Joanne wasted little time in shaping her set with high energy gusto, nimble finger work and above all song craft. And in a workplace populated by macho egos and of course the grand gesture, she's torn up the script to play sizzling rock blues on her own terms.

And over the course of the next 90 minutes she delivered what her disciples hoped for: smouldering rock blues peppered with steely licks and enough light and shade to bring to life the impressive material from the current 'Diamonds in the Dirt' CD.

What sets Joanne Shaw Taylor aside from her contemporaries is her fearless ability and a willingness to see where her natural exuberance takes her.

She explored a pounding shuffle on 'Watch Em Burn', a bone crunching version of The Hoax's 'Bones' and a hypnotic groove on 'Diamonds in the Dirt'.

Then there was the high velocity rhythmic feel of the excellent 'Jump That Train' and the slow burning 'Shiver and Sigh'. On the latter she bent almost parallel with her guitar neck to extract maximum tonal resonance as she explored a raft of jazzy notes over Layla's extravagant cymbal splashes.

Joanne later confided to us that she'd played the very same stage in its previous incarnation as the Marquee, using underhand tactics to indulge in some underage drinking.

No such subterfuge was needed tonight as she made her mark on her biggest London show to date, impressing all with her varied use of tone, speed and a judicious exploration of the loud/quiet divide that is all too often abused in the name of dynamics.

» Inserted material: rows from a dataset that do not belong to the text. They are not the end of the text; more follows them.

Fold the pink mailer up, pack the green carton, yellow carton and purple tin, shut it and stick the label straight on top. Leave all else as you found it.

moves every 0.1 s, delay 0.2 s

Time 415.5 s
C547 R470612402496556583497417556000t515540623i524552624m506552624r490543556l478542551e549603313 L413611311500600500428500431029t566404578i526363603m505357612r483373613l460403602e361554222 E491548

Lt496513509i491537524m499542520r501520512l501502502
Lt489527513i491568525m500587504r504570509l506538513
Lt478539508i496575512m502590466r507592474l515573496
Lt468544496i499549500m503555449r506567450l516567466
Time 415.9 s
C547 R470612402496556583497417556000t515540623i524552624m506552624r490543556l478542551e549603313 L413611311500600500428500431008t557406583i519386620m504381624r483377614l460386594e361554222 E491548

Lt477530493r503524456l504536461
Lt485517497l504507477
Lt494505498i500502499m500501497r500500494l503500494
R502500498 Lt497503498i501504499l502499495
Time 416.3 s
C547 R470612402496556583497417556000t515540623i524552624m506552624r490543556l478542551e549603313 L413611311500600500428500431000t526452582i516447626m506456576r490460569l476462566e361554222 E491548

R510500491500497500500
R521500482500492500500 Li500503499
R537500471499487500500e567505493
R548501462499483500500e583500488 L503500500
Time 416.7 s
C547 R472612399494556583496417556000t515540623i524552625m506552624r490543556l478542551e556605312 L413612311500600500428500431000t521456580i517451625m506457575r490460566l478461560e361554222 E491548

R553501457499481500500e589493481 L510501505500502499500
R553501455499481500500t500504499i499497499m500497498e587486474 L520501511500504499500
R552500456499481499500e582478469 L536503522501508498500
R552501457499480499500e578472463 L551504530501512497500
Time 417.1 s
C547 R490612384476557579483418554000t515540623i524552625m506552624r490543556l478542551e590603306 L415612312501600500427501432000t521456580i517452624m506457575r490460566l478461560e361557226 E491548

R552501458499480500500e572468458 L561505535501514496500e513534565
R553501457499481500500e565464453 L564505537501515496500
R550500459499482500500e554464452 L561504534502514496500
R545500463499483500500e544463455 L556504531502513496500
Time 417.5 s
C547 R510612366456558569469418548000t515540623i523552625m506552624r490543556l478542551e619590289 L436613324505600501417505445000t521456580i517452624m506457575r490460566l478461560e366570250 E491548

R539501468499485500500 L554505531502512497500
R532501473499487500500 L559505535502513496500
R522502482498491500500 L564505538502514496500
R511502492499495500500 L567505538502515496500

No such problem with Joanne though, whose mix of repeated note flurries, subtle use of sustain and ever present blistering runs made sure that her band roared like an ocean.

The trio finally came to rest on a crashing conclusion on a cover of Don Nix's 'Goin Down', remarkable for Layla Hall's bare handed drum solo and a perfunctory splash of her cymbals with her lanky dreadlocks. It was an unexpected but true rock and roll moment on a night when all other expectations were effortlessly fulfilled.